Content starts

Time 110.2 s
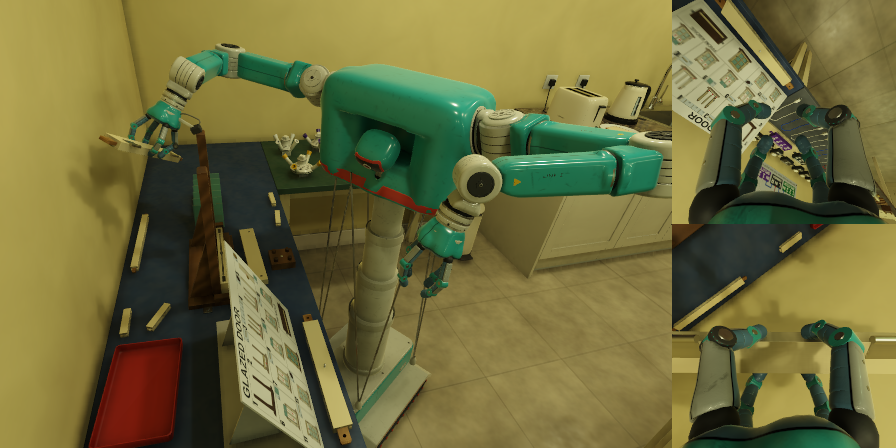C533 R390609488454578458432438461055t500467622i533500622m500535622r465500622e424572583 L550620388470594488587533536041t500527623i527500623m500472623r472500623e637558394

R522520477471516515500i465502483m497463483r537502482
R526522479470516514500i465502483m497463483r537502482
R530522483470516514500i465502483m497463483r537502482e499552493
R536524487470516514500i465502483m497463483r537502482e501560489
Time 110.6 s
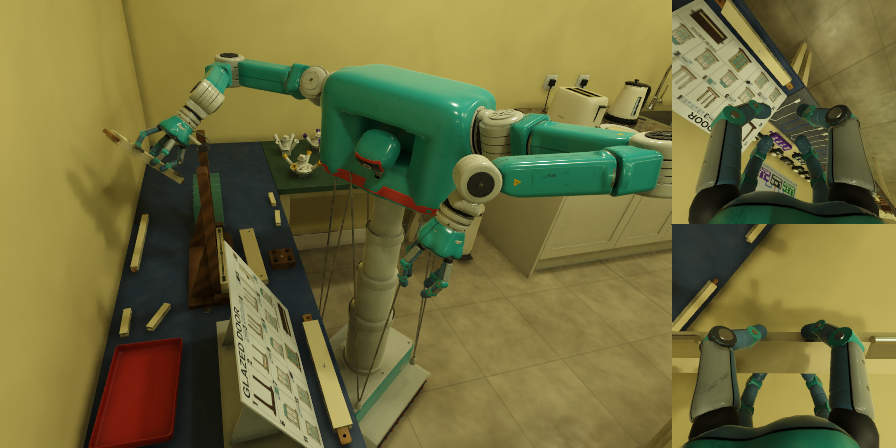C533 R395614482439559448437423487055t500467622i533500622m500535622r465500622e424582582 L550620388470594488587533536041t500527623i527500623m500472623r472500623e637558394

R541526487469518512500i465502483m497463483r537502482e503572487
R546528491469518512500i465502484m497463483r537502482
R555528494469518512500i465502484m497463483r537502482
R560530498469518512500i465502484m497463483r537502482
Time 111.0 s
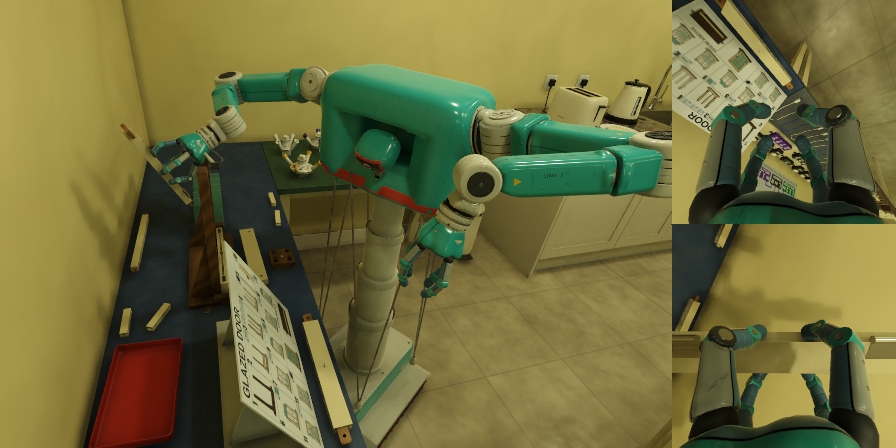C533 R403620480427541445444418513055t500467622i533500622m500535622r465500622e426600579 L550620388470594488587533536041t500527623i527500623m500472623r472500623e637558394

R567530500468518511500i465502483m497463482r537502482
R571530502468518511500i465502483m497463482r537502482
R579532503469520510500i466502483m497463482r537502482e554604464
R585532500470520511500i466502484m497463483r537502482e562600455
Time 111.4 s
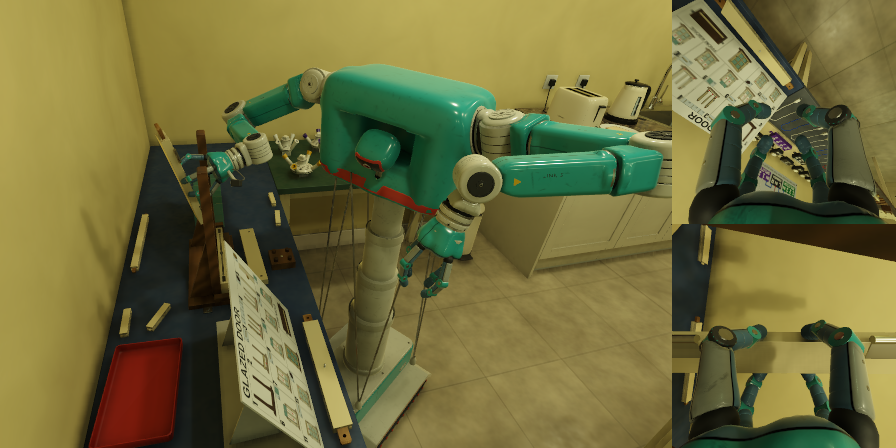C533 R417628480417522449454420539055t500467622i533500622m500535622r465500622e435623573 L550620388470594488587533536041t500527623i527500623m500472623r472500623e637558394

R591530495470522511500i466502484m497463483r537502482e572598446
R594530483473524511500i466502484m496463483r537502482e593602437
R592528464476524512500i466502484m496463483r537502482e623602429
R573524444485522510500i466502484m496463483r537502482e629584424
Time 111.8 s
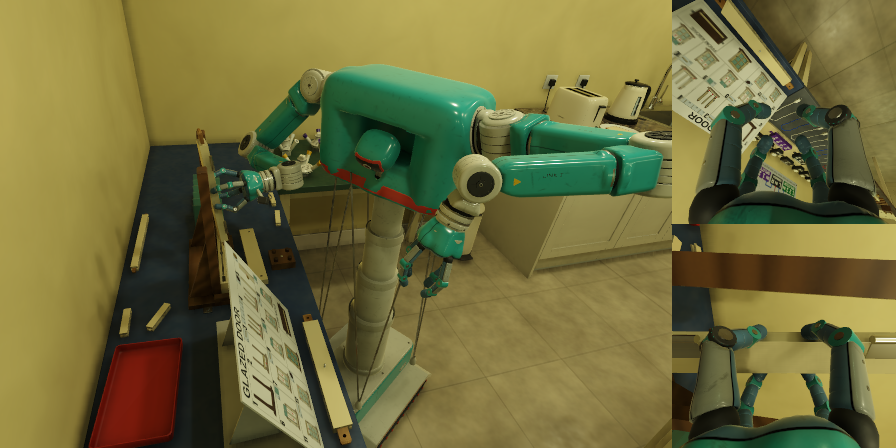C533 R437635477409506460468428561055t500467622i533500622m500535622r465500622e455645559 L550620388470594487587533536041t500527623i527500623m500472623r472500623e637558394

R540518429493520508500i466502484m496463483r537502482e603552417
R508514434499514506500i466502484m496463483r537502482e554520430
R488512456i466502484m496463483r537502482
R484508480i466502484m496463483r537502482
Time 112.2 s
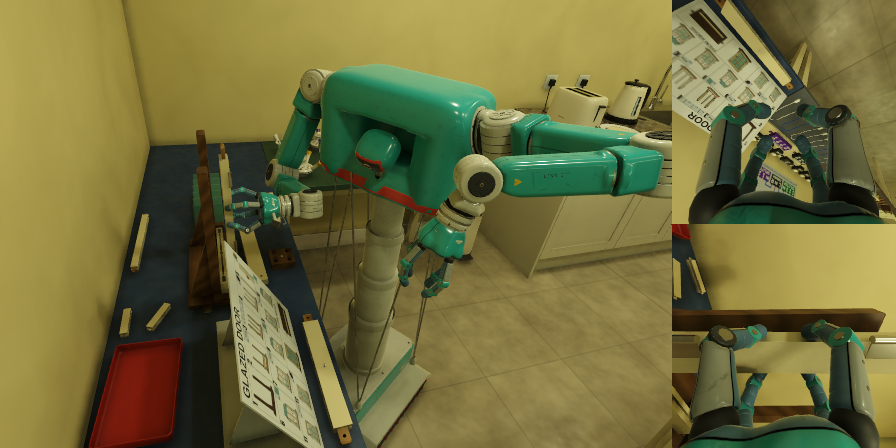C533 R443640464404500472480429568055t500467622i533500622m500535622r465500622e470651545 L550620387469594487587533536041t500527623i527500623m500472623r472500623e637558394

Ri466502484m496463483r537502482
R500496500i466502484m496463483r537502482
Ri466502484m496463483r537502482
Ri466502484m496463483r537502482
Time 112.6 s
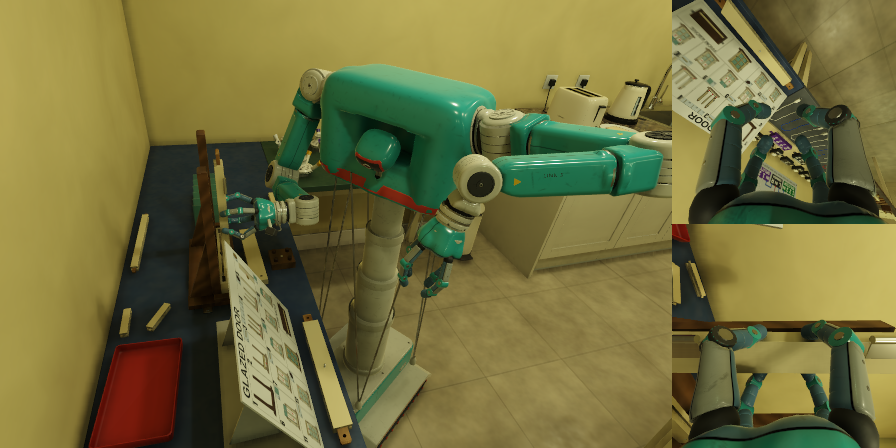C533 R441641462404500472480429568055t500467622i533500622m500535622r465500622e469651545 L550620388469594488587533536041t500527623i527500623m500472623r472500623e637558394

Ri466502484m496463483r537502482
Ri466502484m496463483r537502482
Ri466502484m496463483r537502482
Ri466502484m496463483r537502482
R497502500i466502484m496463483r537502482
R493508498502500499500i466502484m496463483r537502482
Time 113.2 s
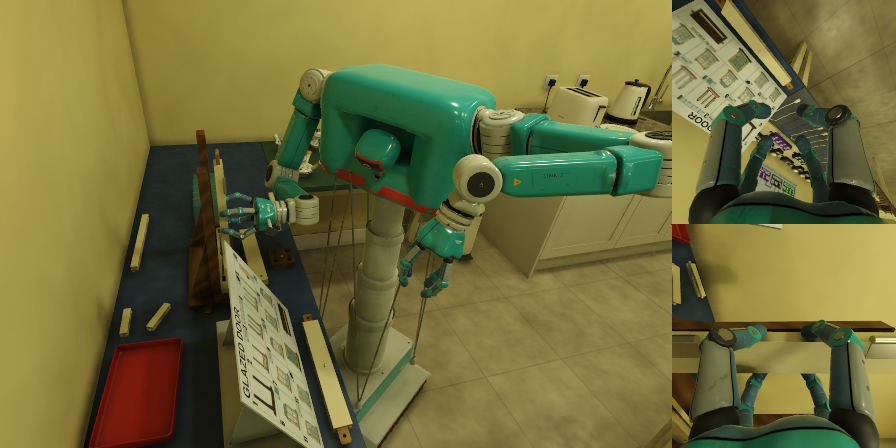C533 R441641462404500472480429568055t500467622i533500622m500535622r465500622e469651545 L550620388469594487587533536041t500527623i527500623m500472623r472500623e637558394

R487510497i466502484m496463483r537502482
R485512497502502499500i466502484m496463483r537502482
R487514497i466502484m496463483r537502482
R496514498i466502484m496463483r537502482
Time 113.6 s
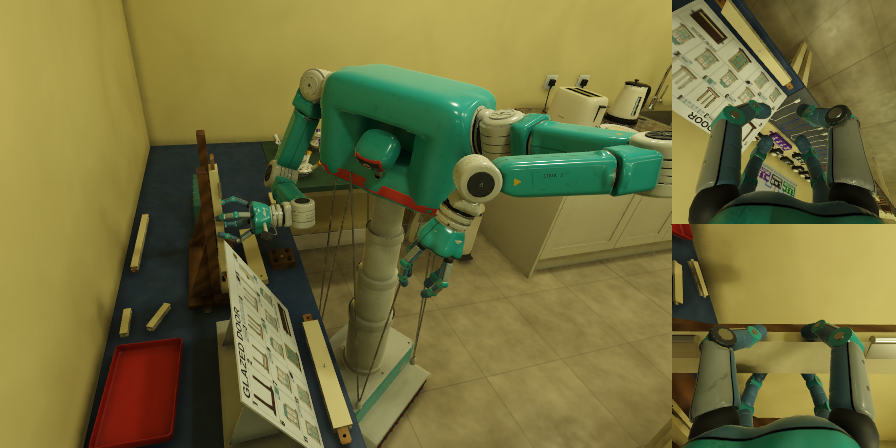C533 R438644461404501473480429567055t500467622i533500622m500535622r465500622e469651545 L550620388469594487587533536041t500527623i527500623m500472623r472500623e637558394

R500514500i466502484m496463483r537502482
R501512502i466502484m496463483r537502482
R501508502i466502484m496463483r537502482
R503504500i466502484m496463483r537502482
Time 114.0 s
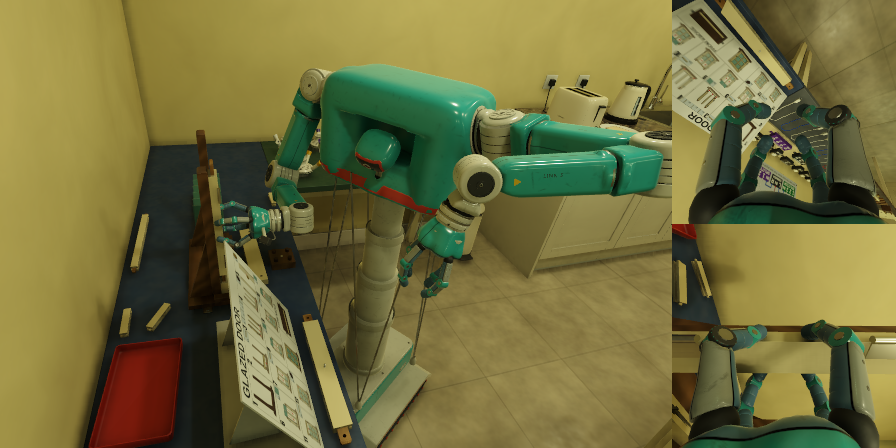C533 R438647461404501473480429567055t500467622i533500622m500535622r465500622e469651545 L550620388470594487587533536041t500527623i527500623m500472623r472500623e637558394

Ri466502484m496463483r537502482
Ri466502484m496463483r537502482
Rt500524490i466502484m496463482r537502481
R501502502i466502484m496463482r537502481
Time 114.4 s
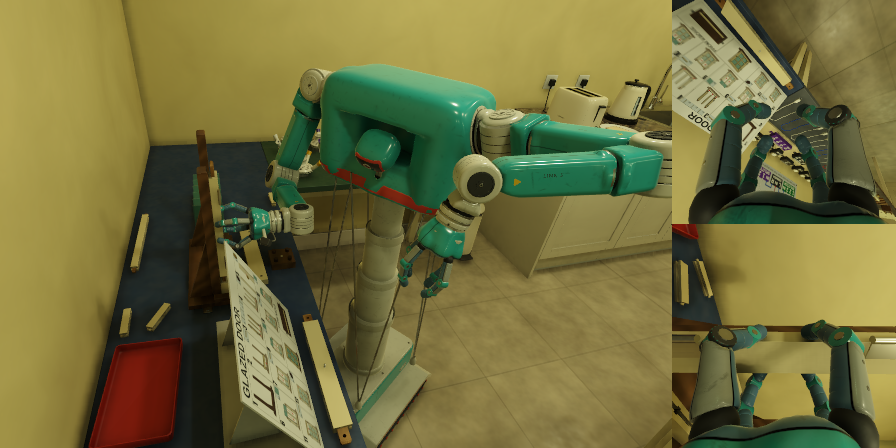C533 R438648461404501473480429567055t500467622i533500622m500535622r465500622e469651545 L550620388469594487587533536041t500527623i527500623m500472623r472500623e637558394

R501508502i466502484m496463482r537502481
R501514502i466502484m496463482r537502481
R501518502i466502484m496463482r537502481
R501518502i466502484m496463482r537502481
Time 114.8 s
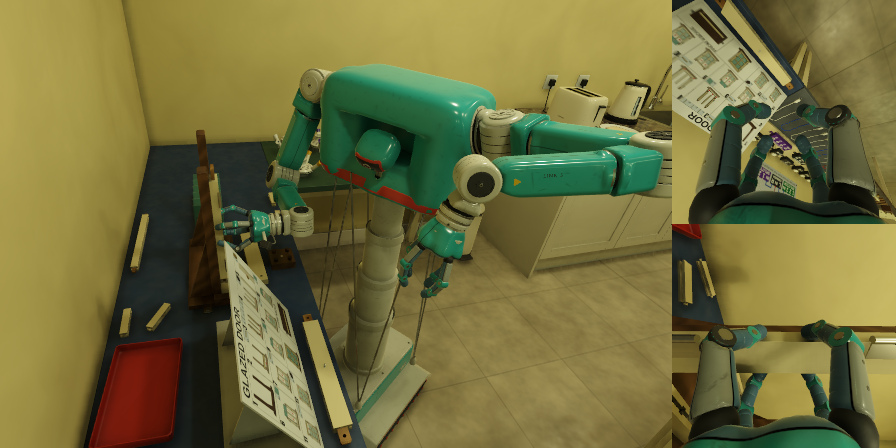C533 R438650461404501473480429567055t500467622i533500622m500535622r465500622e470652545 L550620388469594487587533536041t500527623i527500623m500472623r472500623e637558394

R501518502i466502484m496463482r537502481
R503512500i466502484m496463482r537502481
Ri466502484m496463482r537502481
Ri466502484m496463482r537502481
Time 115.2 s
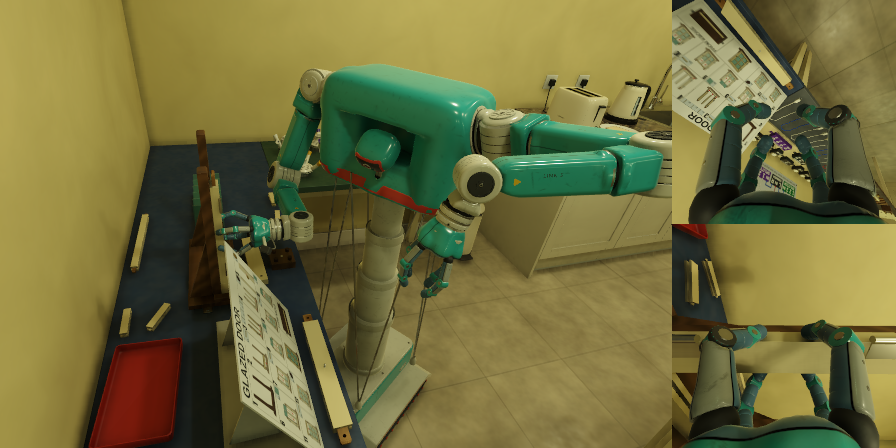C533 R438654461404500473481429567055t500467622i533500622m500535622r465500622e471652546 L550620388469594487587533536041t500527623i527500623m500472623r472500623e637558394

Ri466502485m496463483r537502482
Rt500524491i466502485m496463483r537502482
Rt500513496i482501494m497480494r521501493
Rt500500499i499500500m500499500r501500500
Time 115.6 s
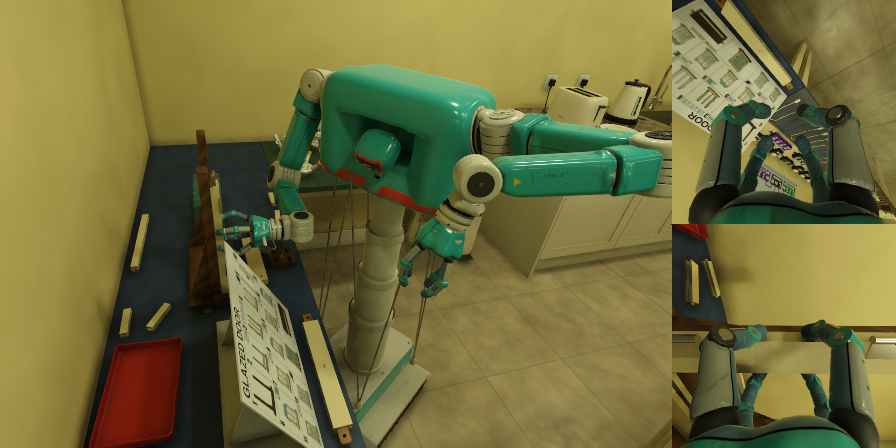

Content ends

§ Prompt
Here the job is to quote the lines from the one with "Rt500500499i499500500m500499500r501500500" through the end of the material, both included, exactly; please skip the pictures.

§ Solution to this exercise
Rt500500499i499500500m500499500r501500500
Time 115.6 s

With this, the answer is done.